Evaluating the Application of Regular Grammars for Bulgarian Verb Forms
Some Preliminary Evaluation of the Grammar Application
The application of Recognizer 2 enables correct delimitation and markup of the majority of the longest compound verb form patterns. Experiments with a newspaper corpus reveal that chunks identified by Recognizer 1 are often adjacent within the longest compound verb form patterns in communicatively unmarked written prose. The paradigmatic representation of word order within the verb complex, considering the “communicative organization of Bulgarian sentences” as outlined in Avgustinova 1997 Building a Two-Level Grammar, supports this conclusion.

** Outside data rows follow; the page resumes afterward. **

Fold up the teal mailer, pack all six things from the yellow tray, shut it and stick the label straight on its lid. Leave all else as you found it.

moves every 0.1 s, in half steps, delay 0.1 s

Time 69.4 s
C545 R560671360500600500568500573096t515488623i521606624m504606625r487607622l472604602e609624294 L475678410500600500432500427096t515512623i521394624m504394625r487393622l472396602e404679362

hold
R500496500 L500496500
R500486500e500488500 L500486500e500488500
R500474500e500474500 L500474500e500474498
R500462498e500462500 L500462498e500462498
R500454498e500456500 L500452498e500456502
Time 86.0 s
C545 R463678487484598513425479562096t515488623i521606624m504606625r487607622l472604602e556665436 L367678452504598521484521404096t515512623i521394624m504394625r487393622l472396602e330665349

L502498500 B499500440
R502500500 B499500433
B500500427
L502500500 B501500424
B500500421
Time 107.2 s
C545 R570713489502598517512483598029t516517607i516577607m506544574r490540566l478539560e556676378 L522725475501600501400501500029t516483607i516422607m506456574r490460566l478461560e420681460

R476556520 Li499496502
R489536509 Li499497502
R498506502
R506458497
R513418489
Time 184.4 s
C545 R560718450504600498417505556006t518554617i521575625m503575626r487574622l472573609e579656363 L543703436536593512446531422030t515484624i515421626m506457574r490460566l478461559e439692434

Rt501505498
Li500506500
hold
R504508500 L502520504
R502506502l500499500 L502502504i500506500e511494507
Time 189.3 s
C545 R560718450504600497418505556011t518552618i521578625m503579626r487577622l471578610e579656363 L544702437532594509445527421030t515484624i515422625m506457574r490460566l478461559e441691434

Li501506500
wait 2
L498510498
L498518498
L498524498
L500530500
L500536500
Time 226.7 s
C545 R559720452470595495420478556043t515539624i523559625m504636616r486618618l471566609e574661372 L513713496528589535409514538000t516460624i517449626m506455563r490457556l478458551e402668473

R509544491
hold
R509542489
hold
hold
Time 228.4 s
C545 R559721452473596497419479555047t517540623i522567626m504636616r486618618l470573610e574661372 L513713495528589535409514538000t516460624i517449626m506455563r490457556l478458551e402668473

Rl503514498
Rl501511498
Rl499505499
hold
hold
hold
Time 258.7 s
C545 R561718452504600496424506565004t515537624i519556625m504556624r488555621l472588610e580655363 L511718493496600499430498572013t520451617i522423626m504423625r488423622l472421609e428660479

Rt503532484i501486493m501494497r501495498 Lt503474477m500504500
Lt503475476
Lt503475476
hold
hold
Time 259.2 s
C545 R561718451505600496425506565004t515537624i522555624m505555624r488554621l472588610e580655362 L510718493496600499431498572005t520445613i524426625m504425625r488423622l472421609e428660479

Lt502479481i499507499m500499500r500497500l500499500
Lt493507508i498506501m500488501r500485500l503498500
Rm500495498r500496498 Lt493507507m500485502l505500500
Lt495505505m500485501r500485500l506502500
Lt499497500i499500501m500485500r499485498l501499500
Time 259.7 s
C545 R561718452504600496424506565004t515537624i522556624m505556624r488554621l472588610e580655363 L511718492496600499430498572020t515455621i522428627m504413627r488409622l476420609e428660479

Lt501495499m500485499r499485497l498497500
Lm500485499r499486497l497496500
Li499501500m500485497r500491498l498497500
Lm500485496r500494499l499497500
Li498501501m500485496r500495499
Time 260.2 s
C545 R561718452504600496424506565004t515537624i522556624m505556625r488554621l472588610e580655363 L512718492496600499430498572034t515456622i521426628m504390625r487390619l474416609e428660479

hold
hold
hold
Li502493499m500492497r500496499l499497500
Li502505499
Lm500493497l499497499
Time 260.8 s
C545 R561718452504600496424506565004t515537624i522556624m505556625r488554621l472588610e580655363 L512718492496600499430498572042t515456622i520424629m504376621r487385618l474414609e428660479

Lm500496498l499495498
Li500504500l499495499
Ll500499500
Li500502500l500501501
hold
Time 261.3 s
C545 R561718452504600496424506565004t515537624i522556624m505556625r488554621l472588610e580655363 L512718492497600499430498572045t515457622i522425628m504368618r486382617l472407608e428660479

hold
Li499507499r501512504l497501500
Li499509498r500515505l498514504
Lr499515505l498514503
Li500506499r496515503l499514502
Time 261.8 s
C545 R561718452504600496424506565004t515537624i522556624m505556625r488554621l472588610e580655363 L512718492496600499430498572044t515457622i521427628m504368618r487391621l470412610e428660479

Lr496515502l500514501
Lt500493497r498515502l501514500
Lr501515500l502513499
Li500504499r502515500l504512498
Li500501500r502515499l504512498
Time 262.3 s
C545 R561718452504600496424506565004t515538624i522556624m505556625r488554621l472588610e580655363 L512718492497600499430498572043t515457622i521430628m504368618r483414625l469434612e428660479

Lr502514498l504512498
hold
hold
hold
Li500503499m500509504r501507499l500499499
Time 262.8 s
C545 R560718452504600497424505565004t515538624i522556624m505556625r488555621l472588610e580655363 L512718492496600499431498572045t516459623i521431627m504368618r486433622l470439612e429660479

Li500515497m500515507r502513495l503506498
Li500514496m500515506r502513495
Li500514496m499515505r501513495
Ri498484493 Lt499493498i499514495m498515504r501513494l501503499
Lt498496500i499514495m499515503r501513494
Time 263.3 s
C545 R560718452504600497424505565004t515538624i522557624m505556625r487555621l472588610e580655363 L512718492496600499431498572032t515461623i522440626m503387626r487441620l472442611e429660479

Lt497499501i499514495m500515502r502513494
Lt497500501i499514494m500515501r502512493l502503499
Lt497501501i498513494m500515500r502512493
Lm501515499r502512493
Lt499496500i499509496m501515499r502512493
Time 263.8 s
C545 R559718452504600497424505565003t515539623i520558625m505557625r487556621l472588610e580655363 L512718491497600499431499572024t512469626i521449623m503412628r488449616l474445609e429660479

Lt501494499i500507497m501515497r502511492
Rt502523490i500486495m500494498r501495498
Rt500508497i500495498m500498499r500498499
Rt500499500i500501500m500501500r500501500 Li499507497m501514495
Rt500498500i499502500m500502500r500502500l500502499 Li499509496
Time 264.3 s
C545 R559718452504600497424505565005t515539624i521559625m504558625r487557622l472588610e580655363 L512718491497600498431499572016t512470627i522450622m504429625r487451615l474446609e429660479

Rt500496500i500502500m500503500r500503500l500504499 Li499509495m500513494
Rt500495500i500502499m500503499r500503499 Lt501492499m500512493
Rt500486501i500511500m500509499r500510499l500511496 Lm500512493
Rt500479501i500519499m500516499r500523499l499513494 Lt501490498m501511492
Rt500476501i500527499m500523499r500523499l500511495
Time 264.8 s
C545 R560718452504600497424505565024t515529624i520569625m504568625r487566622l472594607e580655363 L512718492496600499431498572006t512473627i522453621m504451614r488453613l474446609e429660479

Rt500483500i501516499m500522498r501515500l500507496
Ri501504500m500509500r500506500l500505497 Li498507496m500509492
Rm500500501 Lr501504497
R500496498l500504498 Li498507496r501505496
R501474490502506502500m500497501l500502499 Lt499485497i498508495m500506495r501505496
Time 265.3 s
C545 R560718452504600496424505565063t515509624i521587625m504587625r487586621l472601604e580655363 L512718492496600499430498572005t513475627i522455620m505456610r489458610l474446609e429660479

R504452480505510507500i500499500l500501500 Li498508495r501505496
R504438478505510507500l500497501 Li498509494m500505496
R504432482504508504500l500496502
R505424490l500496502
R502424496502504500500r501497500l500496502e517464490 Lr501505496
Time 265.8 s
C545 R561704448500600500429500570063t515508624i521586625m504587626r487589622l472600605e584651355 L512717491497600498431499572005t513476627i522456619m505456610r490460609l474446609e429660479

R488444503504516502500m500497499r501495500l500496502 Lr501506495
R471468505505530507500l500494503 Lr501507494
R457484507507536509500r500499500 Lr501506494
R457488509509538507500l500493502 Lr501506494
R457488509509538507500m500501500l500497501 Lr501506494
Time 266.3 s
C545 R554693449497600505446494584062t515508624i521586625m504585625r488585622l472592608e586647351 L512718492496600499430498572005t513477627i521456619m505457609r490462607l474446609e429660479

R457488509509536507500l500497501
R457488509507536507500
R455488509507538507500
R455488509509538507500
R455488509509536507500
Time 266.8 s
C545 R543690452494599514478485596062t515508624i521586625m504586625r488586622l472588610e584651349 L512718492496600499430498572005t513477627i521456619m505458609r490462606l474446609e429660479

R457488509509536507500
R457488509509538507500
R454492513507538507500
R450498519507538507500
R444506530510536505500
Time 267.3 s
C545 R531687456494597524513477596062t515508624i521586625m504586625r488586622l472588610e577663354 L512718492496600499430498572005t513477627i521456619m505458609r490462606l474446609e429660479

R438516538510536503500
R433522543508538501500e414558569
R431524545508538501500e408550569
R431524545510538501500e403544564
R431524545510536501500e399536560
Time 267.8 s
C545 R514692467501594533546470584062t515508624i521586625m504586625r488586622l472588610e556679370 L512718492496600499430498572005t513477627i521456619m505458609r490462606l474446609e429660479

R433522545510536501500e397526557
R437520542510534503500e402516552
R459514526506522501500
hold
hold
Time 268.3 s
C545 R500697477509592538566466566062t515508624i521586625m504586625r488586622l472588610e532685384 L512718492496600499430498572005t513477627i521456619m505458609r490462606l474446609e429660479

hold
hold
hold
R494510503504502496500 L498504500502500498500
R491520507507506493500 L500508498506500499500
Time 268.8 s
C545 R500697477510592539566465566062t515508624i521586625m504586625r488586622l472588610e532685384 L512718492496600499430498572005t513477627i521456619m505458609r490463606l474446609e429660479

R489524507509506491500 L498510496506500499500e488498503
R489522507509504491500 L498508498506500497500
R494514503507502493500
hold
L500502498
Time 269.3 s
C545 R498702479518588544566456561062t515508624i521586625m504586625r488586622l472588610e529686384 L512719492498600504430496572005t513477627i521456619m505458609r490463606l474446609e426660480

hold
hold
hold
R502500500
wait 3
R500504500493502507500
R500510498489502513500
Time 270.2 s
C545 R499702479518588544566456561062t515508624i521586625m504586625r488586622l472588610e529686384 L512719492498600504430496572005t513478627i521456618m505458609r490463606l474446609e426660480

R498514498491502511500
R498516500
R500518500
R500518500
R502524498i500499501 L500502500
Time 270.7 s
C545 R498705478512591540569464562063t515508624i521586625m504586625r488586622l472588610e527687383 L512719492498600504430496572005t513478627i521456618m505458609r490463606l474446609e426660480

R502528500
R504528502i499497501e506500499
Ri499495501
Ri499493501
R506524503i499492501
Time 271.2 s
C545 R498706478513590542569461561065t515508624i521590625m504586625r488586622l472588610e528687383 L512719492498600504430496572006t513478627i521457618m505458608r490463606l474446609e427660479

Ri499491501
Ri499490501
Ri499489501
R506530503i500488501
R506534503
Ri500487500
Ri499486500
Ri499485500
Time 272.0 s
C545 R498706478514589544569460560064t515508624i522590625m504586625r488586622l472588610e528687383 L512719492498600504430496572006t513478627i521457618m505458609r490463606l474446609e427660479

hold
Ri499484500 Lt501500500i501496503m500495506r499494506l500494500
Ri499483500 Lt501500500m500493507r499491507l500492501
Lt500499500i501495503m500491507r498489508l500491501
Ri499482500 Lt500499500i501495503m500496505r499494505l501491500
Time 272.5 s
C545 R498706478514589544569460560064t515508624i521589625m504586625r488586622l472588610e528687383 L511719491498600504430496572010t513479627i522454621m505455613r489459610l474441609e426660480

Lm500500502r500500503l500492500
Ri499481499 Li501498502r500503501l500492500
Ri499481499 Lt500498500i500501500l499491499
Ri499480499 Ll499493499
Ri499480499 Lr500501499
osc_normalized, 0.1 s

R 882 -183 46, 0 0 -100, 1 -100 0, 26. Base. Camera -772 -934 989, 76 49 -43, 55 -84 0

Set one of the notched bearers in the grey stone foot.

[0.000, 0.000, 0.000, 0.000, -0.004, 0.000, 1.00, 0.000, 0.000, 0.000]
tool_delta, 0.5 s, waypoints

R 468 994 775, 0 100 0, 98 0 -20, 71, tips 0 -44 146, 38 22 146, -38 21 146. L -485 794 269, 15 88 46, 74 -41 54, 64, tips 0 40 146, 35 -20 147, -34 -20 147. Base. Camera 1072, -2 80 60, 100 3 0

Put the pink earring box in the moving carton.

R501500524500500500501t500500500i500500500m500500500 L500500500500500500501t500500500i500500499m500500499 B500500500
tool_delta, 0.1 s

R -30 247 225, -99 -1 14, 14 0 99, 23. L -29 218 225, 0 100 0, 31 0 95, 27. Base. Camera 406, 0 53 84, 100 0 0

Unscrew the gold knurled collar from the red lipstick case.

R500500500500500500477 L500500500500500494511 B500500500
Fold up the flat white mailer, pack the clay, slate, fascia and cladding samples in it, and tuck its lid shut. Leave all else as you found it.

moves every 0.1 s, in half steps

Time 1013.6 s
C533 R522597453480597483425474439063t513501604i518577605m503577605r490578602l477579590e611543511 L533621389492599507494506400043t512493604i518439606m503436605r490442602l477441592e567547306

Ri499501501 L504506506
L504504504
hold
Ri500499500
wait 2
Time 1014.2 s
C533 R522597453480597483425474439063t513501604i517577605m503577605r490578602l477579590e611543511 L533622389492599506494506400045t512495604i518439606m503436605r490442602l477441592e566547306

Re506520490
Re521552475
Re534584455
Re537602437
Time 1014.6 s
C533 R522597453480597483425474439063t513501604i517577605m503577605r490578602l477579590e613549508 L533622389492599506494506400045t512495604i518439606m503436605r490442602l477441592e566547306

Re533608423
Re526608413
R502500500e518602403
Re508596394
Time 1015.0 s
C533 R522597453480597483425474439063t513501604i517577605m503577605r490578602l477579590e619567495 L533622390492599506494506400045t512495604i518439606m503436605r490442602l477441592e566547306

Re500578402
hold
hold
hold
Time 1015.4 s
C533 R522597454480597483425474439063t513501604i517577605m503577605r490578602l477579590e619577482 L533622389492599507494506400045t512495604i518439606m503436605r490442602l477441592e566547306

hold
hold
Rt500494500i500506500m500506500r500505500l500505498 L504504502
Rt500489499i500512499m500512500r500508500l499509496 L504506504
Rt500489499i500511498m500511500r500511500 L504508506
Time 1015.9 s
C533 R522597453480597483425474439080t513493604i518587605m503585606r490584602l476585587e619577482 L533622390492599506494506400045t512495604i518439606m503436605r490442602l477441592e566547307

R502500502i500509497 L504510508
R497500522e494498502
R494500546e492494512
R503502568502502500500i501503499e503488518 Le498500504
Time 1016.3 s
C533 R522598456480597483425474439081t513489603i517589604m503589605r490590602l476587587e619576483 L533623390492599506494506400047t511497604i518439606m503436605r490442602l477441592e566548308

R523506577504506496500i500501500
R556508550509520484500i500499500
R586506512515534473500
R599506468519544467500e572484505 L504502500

Here are numerical insights into the application of the regular grammars
In a 4292-word text, Recognizer 1 identifies 536 occurrences of main verbs with or without small words, 164 occurrences of auxiliary verbs with or without small words, and 5 occurrences of small word groups recognized as a separate chunk.
Recognizer 2 recognizes 77 compound verb forms as longest matches. Notably, the current grammar doesn’t identify the combination between the copula and primary predicatives as a pattern to be recognized; they remain separate entities. Manual evaluation of the 77 occurrences revealed one erroneous identification, where the verbal part of a subordinate clause was incorrectly combined into a verb complex with a preceding copula. The grammar faces challenges in cases of discontinuous compound verb forms Bulgaria Private Tours Kazanlak.
The results across different types of segments remain relatively consistent in various text documents, indicating the preservation of occurrence ratios.
The initial phase of grammar development for parsing compound verb forms offers valuable insights for subsequent phases. Several conclusions are drawn, serving as a foundation for further grammar development.